We note that our Wilmington Medical Center decision reversed the contrary decision of the district court, N.A.A.C.P. v. Wilmington Medical Center, 426 F. Supp. 919 (D.Del. 1977), rev'd, 599 F.2d 1247 (3d Cir. 1979), which was relied upon by the district court in this case to support its broad conclusion that "[p]laintiff's failure to seek administrative redress of his Title VI claims requires dismissal of the present complaint." 520 F. Supp. at 135.
"These considerations led to the enactment of sections 602 and 603. Congress was concerned with limiting the power of federal agencies to bring about compliance with section 601, not with limiting private rights under section 601. That sections 602 and 603 are limits on agencies, and not on rights, is repeatedly made clear in the legislative proceedings.
"To imply a private cause of action, we must find that such a cause would be consistent with the underlying purposes of the legislative scheme.

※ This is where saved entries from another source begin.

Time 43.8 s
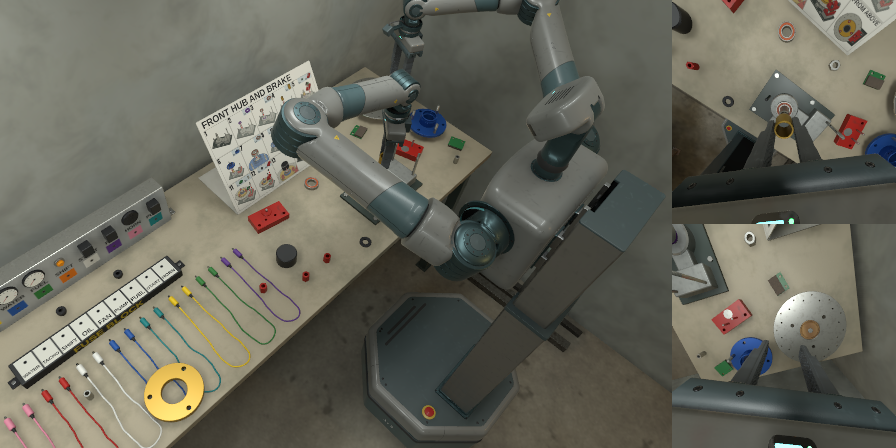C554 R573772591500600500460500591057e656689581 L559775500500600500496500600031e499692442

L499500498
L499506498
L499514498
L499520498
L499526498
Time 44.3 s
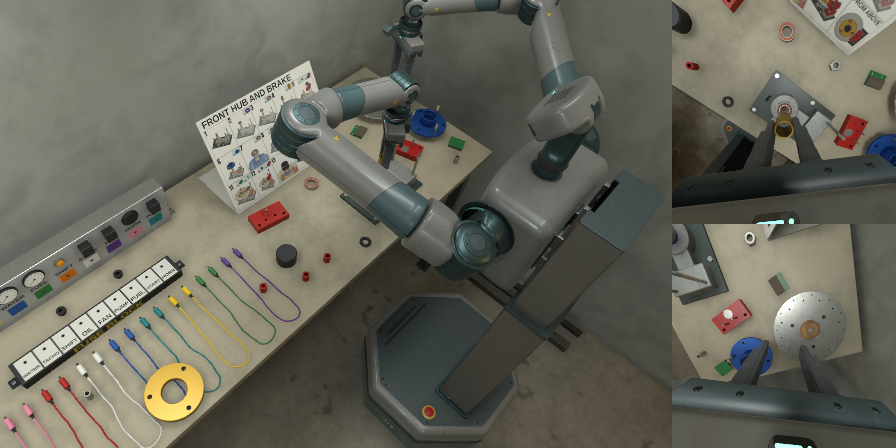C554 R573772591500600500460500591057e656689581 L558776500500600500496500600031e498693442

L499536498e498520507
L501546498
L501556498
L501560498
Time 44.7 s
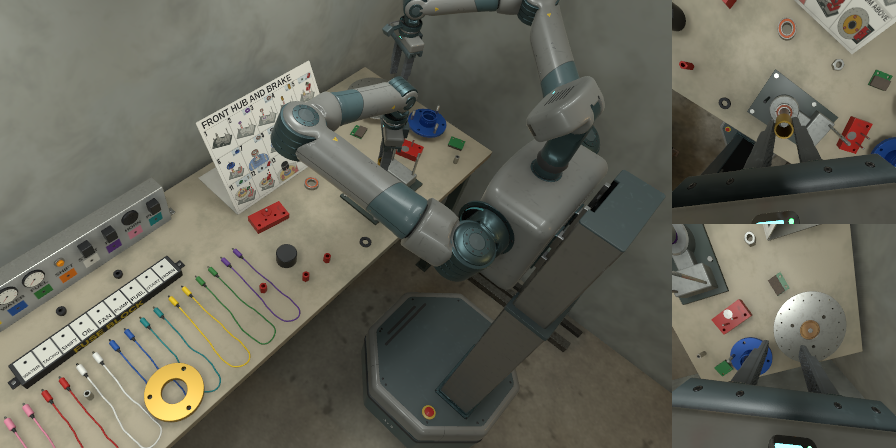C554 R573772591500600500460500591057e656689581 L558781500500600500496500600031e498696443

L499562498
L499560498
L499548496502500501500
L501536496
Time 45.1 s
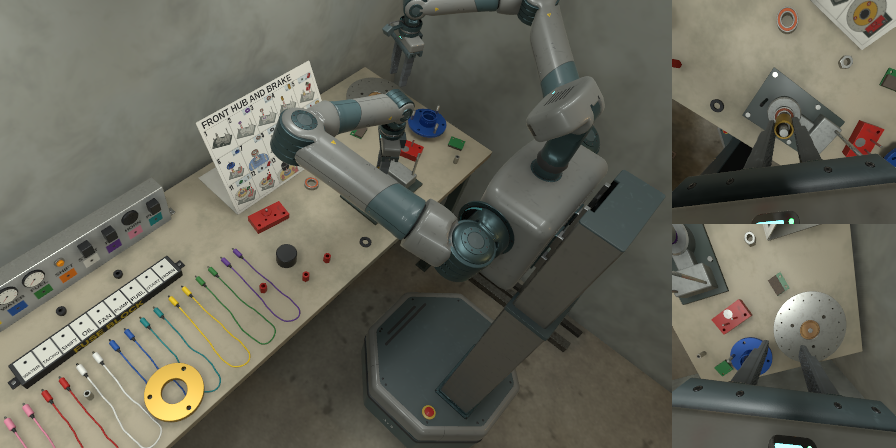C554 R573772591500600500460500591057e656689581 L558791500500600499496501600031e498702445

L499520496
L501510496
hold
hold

A private cause of action under Title VI to seek declaratory and injunctive relief is entirely consistent with the legislative scheme. We find it impossible to square the plaintiff's peripheral role in the section 602 and 603 process with their critical status as protected beneficiaries under section 601, unless section 601 is read to include a right of action distinct from the limitations of sections 602 and 603. The very fact that private parties are normally precluded from advancing their section 601 rights before the administrative agency makes more compelling the implication of a private remedy under Title VI. As the Supreme Court has noted, when there is a legal right without a legal remedy, the right has little meaning."
Id. at 1254-55 (footnotes and citations omitted).
Thus, the argument in favor of an exhaustion requirement — potential interference with the administrative enforcement scheme of sections 602 and 603 — is precisely the argument rejected by this court in Wilmington Medical Center. Indeed, the court explicitly stated that "we hold that there exists a private cause of action under section 601 of Title VI which may be asserted without preliminary recourse to agency remedial procedures. . . ." 599 F.2d at 1250 n. 10. See also id. at 1249 n.6. while it might be possible to narrowly distinguish this case on the ground that the exhaustion issue was not before the Wilmington Medical Center court, we are satisfied that the exhaustion principle announced there is a sound one. Further, the Supreme Court in Cannon treated Title IX as identical in both structure and policy to Title VI and went on to discuss at length, although arguably in dictum, that administrative exhaustion is not required under Title IX. The Court observed:
See note 2 above.
"It has been suggested that, at least in the absence of an exhaustion requirement, private litigation will interfere with HEW's enforcement procedures under § 902 of Title IX. The simple answer to this suggestion is that the Government itself perceives no such interference under the circumstances of this case, and argues that if the possibility of interference arises in another case, appropriate action can be taken by the relevant court at that time. . . .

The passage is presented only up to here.